Si les trackers se destinaient presqu’exclusivement aux sportifs, les montres connectées n’excluent aucune tranche de la population. Les constructeurs proposent des modèles destinés aux deux sexes, aux desgins variés et qui s’adaptent désormais facilement à tous les tours de poignet. La personnalisation de l’interface reste l’un des gros atouts. Fitbit a perpétué ainsi la tradition de Pebble avec sa Versa 2, qui permet de télécharger des dizaines de “cadrans” différents. Huawei lui a emboité le pas sur sa Watch GT 2, avec là aussi une boutique en ligne qui permet de télécharger (gratuitement) des dizaines de cadrans pour personnaliser l’écran de sa montre. Plus surprenant encore, les constructeurs semblent tous s’être mis d’accord pour adopter les standards de l’industrie horlogère. Les bracelets des montres sont désormais tous interchangeables. Rien ne vous empêche donc de remplacer le bracelet de votre montre Fitbit par un bracelet en cuir d’une marque plus prestigieuse.

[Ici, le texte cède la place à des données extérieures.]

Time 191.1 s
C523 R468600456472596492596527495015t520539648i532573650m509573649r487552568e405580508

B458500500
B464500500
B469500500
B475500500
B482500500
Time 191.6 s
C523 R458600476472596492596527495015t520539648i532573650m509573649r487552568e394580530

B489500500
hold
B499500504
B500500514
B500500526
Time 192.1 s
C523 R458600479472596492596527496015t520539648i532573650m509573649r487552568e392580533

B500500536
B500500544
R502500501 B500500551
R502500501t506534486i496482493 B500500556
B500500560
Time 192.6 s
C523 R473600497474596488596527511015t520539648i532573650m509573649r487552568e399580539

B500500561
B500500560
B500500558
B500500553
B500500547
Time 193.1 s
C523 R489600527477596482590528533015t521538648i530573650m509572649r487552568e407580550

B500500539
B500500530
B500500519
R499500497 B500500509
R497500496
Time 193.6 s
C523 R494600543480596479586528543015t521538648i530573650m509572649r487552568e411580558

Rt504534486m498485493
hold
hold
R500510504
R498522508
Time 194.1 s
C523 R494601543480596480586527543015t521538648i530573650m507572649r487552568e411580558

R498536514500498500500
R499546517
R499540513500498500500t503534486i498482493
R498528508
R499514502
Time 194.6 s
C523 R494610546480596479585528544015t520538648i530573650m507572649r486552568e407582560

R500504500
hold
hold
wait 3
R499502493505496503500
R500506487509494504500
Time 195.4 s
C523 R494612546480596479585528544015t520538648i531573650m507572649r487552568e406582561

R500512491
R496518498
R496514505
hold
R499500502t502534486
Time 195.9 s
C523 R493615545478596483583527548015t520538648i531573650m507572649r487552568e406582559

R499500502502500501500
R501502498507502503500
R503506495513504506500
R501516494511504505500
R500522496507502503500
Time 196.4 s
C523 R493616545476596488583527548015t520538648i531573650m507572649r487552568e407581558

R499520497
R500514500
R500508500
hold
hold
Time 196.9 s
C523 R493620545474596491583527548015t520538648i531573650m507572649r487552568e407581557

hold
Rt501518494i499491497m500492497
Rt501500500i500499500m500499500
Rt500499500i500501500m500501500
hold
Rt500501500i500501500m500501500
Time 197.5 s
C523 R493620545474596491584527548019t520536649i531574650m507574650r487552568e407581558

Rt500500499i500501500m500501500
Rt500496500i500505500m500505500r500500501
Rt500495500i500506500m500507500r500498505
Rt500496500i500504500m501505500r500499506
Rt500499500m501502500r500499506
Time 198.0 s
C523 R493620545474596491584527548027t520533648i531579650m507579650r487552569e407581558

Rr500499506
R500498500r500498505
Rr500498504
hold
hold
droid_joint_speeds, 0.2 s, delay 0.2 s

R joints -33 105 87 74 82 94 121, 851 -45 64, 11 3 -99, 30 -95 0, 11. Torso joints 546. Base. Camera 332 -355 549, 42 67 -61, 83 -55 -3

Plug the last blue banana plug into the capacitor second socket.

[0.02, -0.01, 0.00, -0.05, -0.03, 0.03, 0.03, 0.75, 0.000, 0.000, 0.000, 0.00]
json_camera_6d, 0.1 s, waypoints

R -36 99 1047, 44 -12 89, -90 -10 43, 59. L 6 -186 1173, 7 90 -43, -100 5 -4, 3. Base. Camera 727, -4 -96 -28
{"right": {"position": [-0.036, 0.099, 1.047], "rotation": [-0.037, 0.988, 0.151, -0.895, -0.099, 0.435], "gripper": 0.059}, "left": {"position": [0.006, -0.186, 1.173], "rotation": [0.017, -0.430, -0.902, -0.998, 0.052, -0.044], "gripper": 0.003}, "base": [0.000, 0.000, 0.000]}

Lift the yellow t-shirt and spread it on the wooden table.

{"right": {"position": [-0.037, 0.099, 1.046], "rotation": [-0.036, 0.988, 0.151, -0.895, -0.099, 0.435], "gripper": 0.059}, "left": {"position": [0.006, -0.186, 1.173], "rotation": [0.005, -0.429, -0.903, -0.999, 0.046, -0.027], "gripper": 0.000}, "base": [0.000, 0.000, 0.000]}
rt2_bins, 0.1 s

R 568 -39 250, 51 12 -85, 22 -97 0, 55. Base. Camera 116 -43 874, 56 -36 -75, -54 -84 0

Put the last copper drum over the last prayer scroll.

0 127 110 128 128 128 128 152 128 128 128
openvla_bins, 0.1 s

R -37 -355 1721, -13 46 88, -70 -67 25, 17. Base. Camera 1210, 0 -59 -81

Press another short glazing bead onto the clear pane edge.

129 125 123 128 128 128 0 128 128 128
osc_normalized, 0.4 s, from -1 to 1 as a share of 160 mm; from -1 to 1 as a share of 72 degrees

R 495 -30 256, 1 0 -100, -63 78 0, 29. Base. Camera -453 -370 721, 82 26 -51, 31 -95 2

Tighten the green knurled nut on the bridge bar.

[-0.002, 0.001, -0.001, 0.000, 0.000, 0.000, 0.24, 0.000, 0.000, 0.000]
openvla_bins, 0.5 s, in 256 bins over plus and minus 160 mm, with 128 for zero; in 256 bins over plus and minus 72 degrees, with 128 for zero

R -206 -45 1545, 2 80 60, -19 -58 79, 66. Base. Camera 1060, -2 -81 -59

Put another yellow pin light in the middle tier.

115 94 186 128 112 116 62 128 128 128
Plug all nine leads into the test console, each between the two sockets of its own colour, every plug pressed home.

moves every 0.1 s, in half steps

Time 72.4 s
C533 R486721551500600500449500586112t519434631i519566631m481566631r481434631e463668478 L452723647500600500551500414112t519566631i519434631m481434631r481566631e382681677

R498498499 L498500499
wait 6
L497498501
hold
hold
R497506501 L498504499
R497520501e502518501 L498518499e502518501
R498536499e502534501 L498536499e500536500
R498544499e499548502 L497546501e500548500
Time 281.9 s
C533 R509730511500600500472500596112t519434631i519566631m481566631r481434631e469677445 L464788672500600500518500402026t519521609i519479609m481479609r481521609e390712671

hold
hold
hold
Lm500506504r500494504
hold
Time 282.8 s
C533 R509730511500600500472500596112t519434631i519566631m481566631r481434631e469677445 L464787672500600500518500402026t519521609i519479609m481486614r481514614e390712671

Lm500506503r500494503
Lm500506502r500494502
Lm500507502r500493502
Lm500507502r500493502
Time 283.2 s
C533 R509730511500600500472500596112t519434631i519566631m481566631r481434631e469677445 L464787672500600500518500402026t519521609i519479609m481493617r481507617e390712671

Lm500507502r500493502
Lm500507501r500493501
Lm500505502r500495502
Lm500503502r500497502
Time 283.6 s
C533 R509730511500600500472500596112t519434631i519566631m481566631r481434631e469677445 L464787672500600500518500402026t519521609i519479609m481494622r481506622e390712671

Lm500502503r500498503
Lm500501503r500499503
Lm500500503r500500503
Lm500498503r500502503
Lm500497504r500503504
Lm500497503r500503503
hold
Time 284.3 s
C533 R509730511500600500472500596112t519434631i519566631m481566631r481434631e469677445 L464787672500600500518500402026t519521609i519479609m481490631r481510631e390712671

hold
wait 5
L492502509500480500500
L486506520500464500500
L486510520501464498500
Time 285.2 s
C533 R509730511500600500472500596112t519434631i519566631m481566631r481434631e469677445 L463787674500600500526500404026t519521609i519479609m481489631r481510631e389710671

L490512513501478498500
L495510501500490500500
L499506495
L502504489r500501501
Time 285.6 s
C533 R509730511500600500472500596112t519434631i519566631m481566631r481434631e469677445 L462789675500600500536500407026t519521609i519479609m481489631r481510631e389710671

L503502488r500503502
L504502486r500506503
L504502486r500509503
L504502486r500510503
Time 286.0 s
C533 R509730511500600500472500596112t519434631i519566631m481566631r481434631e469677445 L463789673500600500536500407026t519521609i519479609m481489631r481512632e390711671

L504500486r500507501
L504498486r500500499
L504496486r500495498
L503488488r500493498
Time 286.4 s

Alors certes, les nouvelles montres connectées ont peut-être perdu en intelligence, mais elles ont gagné au change, se rapprochant un peu plus de l’usage d’une montre traditionnelle couplée à un tracker d’activités. Les raisons qui vous retenaient d’investir dans un modèle connecté jusqu’à ce jour étaient sans doute multiples de l’autonomie au design en passant par l’utilité relative de l’accessoire. Et il est probable que vous soyez encore dubitatif aujourd’hui. Il est vrai qu’une montre connectée n’a qu’une utilité somme toute très relative. Certains y trouveront un réel intérêt, d’autres pratiquement aucun. Leur usage principal reste le même qu’il y a 20 ans : donner l’heure. La personnalisation du cadran, le tracking d’activités, la météo du jour ne sont que des petits plus qui ne justifient pas forcément l’investissement mais facilitent le quotidien. L’usage est créé de toute pièce par le marketing, mais sur le smartphone a déjà pris une certaine place dans votre vie, la smartwatch vous permettra peut-être de récupérer un peu de votre temps perdu sur l’écran de votre mobile… Car au final, c’est sans doute là que réside tout l’intérêt des smartwatch : ne plus se laisser tenter par les millions de possibilités qu’entrouvrent l’accès à l’écran d’un smartphone, réduire les choix à quelques compteurs symboliques et perdre ainsi moins de temps.